I have been asked to end the fast because of this great act of the Union Government. I wish I could persuade myself to do so. I know that the medical friends who, of their own volition and at considerable sacrifice, meticulously examine me from day to day are getting more and more anxious as the fast is prolonged.⁶ Because of defective kidney function they dread not so much my instantaneous collapse as permanent aftereffects of any further prolongation. I did not embark upon the fast after consultation with medical men, be they however able. My sole guide, even dictator, was God, the Infallible and Omnipotent. If He has any further use for this frail body of mine, He will keep it in spite of the prognostications of medical men and women. I am in His hands. Therefore, I hope you will believe me when I say that I dread neither death nor permanent Injury even if I survive. But I do feel that this warning of medical friends should, if the country has any use for me, hurry the people up to close their ranks. And like the brave men and women that we ought to be under hard-earned freedom, we should trust even those whom we may suspect as our enemies. Brave people disdain distrust. The letter of my vow will be satisfied if the Hindus, Muslims and Sikhs of Delhi bring about a union, which not even a conflagration around them in all the other parts of India or Pakistan will be strong enough to break. Happily, the people in both the Dominions seem to have instinctively realized that the fittest answer to the fast should be a complete friendship between the two Dominions, such that members of all communities should be able to go to either Dominion without the slightest fear of molestation. Self-purification demands nothing less. It will be wrong for the two Dominions to put a heavy strain upon Delhi. After all, the inhabitants of Delhi are not superhuman. In the name of the people, our Government have taken a liberal step without counting the cost. What will be Pakistan’s counter gesture?⁷ The ways are many if there is the will.
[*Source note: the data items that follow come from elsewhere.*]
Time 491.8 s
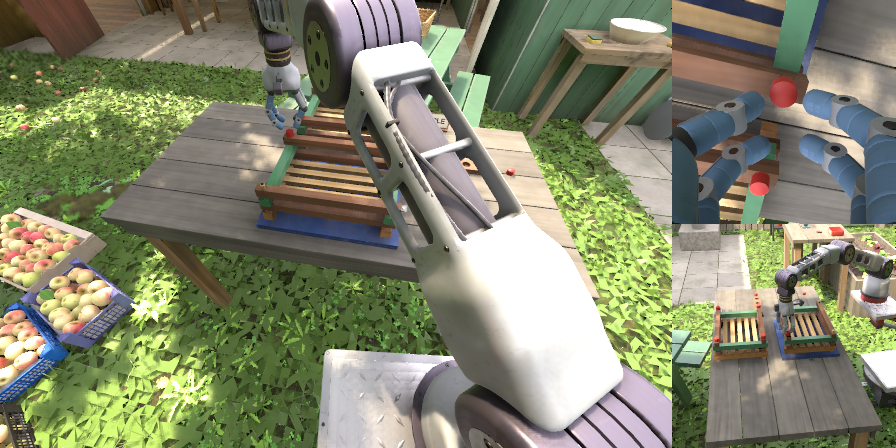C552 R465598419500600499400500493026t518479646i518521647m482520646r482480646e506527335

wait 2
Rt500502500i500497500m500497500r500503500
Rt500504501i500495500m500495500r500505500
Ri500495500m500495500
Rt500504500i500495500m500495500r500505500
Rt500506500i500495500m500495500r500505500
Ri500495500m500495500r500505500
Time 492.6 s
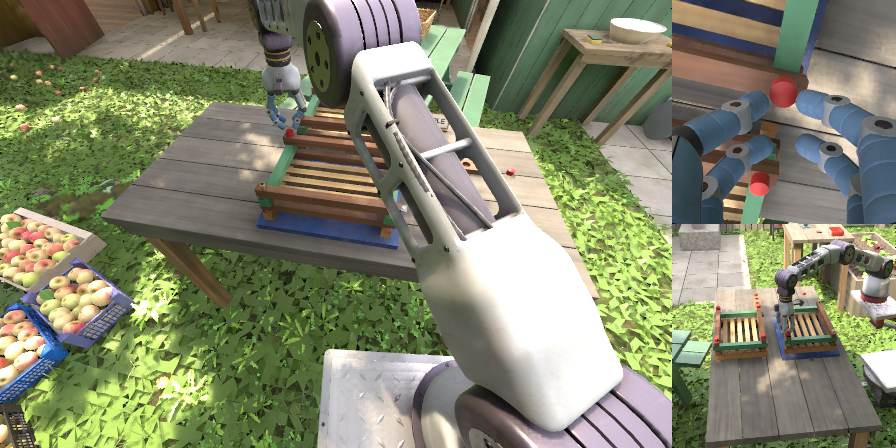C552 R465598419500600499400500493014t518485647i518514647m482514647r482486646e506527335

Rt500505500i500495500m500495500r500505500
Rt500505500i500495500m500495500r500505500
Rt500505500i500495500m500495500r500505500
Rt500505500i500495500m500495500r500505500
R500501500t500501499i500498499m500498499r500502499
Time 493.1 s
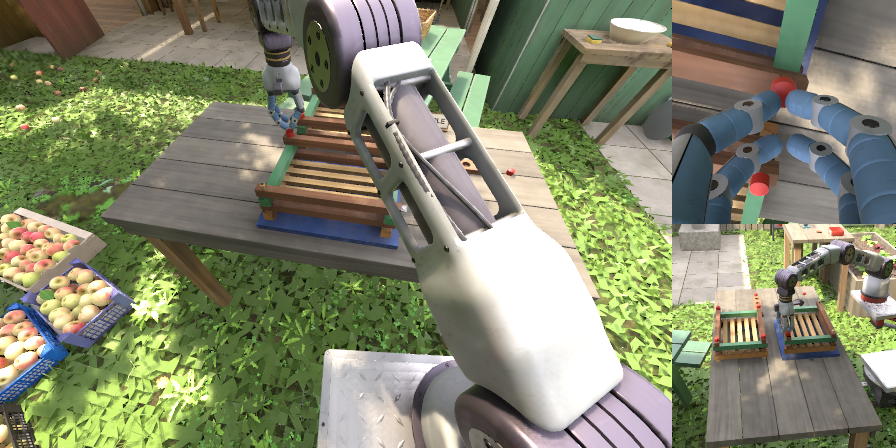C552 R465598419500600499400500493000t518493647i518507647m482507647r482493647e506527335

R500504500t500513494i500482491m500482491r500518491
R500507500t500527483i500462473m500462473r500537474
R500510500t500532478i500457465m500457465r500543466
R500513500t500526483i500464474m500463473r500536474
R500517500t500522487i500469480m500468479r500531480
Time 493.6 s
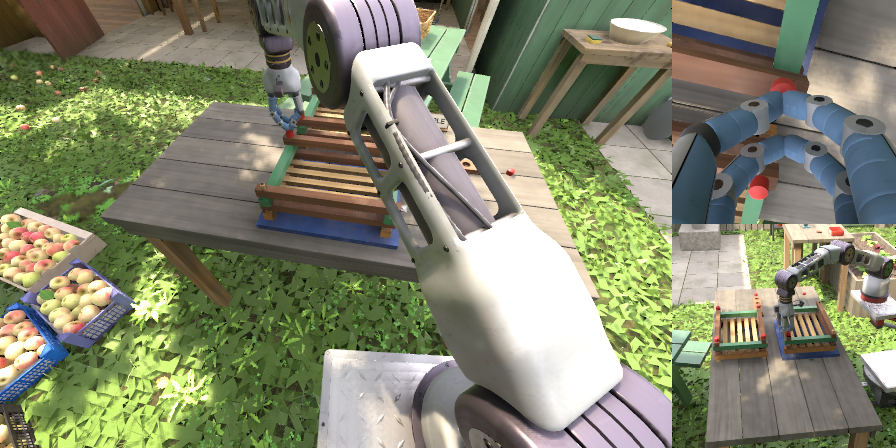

Is it there?⁸

Harijan, 25-1-1948, and Prarthana Pravachan-II, pp. 309-12

Notes

  • 1. Lying in bed Gandhiji spoke this in Hindi on the microphone. What follows had been dictated earlier in English and its translation in Hindi was read out at the prayer meeting. The report in Harijan has been collated with the Hindi version in Prarthana Pravachan.
  • 2. For the Government’s earlier stand, regarding the payment of cash balances to Pakistan as enunciated by Vallabhbhai Patel, vide Appendix V(A).
  • 3. For the Government communique regarding the latest decision, vide Appendix V (B).
  • 4. The Communal Award which was published on August 8, 1932
  • 5. Gandhiji had gone on fast on September 20, 1932, in protest against the provision of separate electorates for the Depressed Classes. He broke his fast on September 26, following the Poona Pact. Vide Vol. LI.
  • 6. Vide also footnote 2, pp. 426 and 438.
  • 7. Ghulam Mohammad, Finance Minister of Pakistan, referring to Government of India’s decision, said: “I am glad that Mahatma Gandhi’s efforts have been fruitful and that he has succeeded in making the Government of India see the error of its ways and save it from a most untenable position.“
  • 8. Men and women filed past Gandhiji as he lay on his cot. As Gandhiji’s kidneys were not functioning properly Abul Kalam Azad suggested that he should have some mosambi juice mixed with water. Gandhiji refused to take anything but sour lime and said that he was aware of the damage to his body and that the reason for it was lack of perfect faith in Ramanama.